Data
PSBB DKI Jakarta Akan Pengaruhi Industri Manufaktur

PSBB DKI Jakarta Akan Pengaruhi Industri Manufaktur

Jakarta, Akuratnews. com – Gajah Perindustrian, Agus Gumiwang menyebutkan kesimpulan Gubernur DKI Jakarta Anies Baswedan untuk menerapkan PSBB total berangkat pekan depan akan mempengaruhi kinerja industri manufaktur.

“DKI kembali akan menerapkan PSBB selektif. Ini tentu sedikit banyak hendak kembali mempengaruhi kinerja industri manufaktur yang ada di RI makin kalau diikuti provinsi lain, ” katanya dalam Rakornas Kadin Indonesia di Jakarta, Kamis (10/9/2020).

Agus menuturkan hal tersebut mengkhawatirkan mengingat industri manufaktur saat ini sedang kembali menggeliat jadi penerapan PSBB total berpotensi menekan laju positif tersebut.

“Kami melihat industri yang telah menggeliat ini kami khawatir mendapat tekanan. Tapi memang kami sampaikan bagi pemerintah kesehatan masyarakat tersebut suatu hal yang tidak mampu ditawar, ” ujarnya.

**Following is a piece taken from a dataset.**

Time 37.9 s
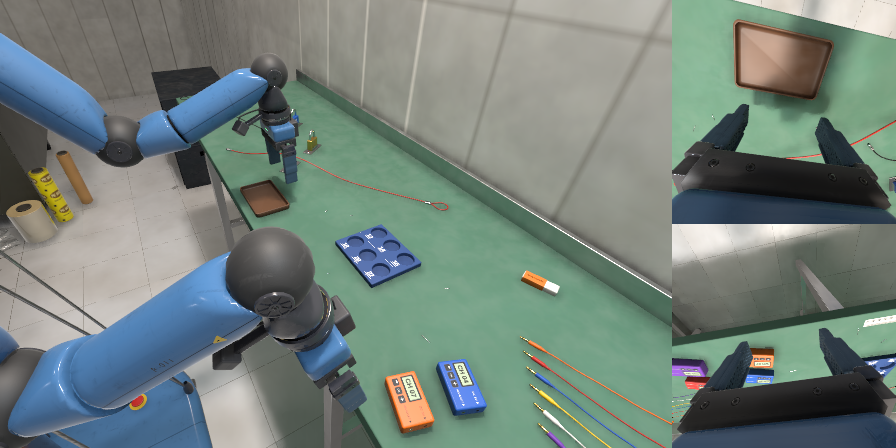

Tak hanya itu, Agus membuktikan kebijakan PSBB total akan melaksanakan proses substitusi impor juga merandek padahal pemerintah menargetkan program penukaran impor sebesar 35 persen di 2022.

Terlebih teristimewa, ia menjelaskan bahwa substitusi memasukkan dapat mendorong penguatan devisa negara dan struktur industri, meningkatkan produktivitas nasional, serta penciptaan global value chain. Kemudian juga menyehatkan penimbang perdagangan dan mampu meningkatkan utilisasi produksi pengolahan.

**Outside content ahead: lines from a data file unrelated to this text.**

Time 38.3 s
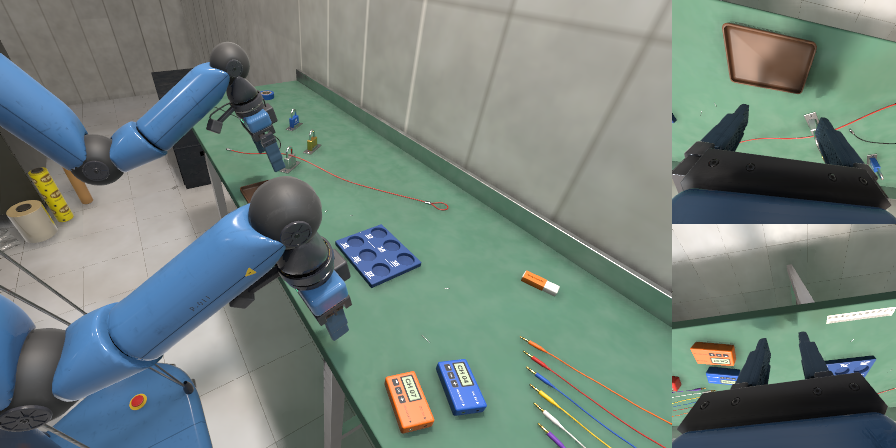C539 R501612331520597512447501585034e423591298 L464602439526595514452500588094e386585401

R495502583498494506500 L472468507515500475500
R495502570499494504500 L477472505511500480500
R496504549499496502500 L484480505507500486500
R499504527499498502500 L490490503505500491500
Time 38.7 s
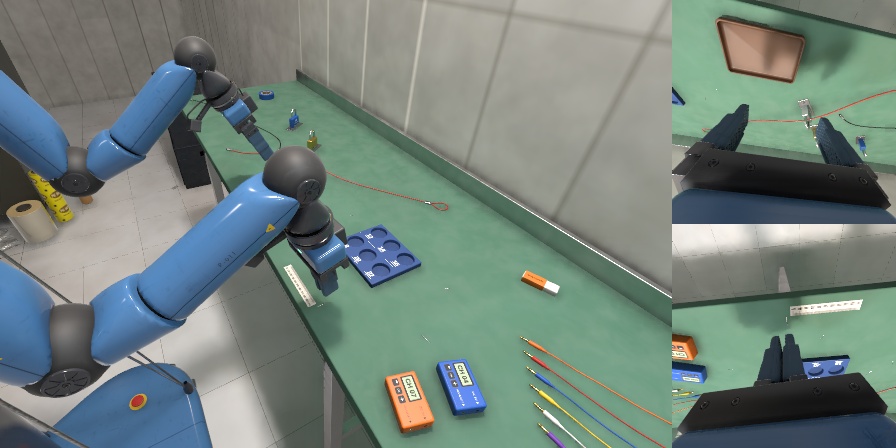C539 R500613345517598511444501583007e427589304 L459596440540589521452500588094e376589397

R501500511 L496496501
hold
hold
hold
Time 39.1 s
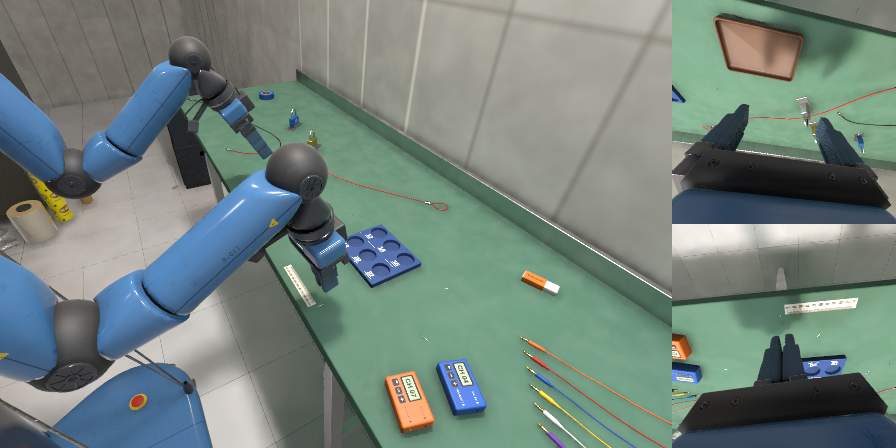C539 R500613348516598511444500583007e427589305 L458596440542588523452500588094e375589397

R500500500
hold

“Kalau PSBB diketatkan di Jakarta & daerah lain akan mempengaruhi program substitusi impor kami yang tersedia di Kemenperin, ” tegasnya.

Ia mengatakan, rata-rata utilisasi atau pemanfaatan produk impor nasional mencapai 75 persen sebelum ada pandemi COVID-19, namun pada April dan Mei turun di kisaran 30 persen sampai 35 persen karena PSBB.

“Per hari ini 53 persen sampai 54 persen. Kami akan terlanjur mencapai 60 persen pada 2020, 2021 akan kami dorong menjelma 75 persen, dan 2022 ana dorong jadi 85 persen, ” jelasnya.